There is really only one hard and fast rule when it comes to choosing suitable material for a math circle. Speakers should select topics which they find to be fascinating. The kids will quickly pick up on the extent to which a speaker is interested in the proceedings and react accordingly. It is not even necessary that the speaker be especially familiar with the topic, at least prior to preparing for the big day. In fact, there is some merit to selecting a topic which is not within one's standard repertoire, particular for speakers with a strong general mathematical background. Not only will the person leading the session enjoy learning a topic about which she has always wanted to know more, but she will also be much better able to view the material from the perspective of a student who has not encountered it before. The net result is a more enthusiastic and accessible presentation. To be sure, there are disadvantages to delivering new material, the most obvious being greater prep time, more hunting necessary for assembling a set of good problems, and a lesser degree of expertise when responding to questions. The latter objection is not really an issue (it's very informative for students to observe how mathematicians respond to questions to which they don't already know the answer), and the first two can be overcome in a couple hours time.

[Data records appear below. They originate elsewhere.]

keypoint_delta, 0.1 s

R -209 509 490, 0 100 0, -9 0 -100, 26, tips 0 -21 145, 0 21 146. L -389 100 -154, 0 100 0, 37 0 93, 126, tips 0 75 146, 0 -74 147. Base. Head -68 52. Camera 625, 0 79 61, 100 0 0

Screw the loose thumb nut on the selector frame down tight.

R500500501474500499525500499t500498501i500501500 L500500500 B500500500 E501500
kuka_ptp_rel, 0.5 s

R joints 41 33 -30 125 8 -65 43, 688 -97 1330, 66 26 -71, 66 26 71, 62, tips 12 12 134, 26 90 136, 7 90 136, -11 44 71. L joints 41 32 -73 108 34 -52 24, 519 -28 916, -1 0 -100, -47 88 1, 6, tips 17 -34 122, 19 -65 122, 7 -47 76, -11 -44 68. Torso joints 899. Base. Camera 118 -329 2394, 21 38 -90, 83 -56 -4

There are ways for adapting almost any topic so that it will work well within a math circle setting. One of the more common types of modification necessary is that of bringing an advanced topic within reach of the target audience. This is the dilemma faced by a research mathematician who wishes to promote his specialty to a general audience. However, there are beautiful motivational ideas behind even advanced material that can form the basis of an accessible math circle session. Moreover, it is important for students to begin to gain a sense of the various fields of mathematics even at the middle school level. Thus a topologist could assemble an entertaining collection of concrete ways to tell the difference between a torus and a sphere. (For example, given five points on the surface of a torus, it is possible to connect every pair of them with a path such that none of the paths cross. This cannot be accomplished on a sphere.) An analyst might spark a rousing debate by asking whether it is possible to cover an open segment with closed segments, a discussion which leads naturally to concepts of infinity, measure, and the Cantor set. Group theory can be brought within reach of eighth graders via symmetry groups. And there are many more variations on this theme.

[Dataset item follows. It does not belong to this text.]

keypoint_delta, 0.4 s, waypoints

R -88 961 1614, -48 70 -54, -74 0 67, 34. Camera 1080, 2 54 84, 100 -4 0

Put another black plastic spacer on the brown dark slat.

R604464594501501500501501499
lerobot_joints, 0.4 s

Another standard challenge facing speakers concerns how to handle a topic which, despite being readily accessible to students, is much too broad to communicate in one sitting. Topics such as counting, probability, graph theory, number theory, and geometry all fall into this category; topics on which entire books have been written. The temptation to be avoided in these cases is to cover too much material in the given time. Students will either become bored or lost; neither state is optimal. A better approach would be to tightly focus on one or two inviting problems within the subject that will hold students' attention, then fill in necessary background material when they are motivated to absorb it. For example, rather than lay out the foundations of vector geometry, have the group puzzle out the following fact. If one were to begin at any of four desks in the room, walk halfway towards another desk, continue from there a third of the way towards a third desk, and then head a quarter of the way towards the final desk, one would arrive at the same finish point, regardless of the order in which the desks were chosen. This strategy of focusing on specific, captivating problems is employed in the subsequent chapters on Sneaky Segments and Making Change.

Finally, many math circles devote at least several of their sessions to preparation for various regional and national mathematical events. For example, most circles near San Francisco take time to go over general problem solving strategies and proof techniques shortly before the Bay Area Math Olympiad. Other math circles might spend a day helping students get ready for the AMC contests, if there is enough interest. Still other math circles choose to motivate their material solely through the intrinsic beauty of the subject without reliance upon an element of competition.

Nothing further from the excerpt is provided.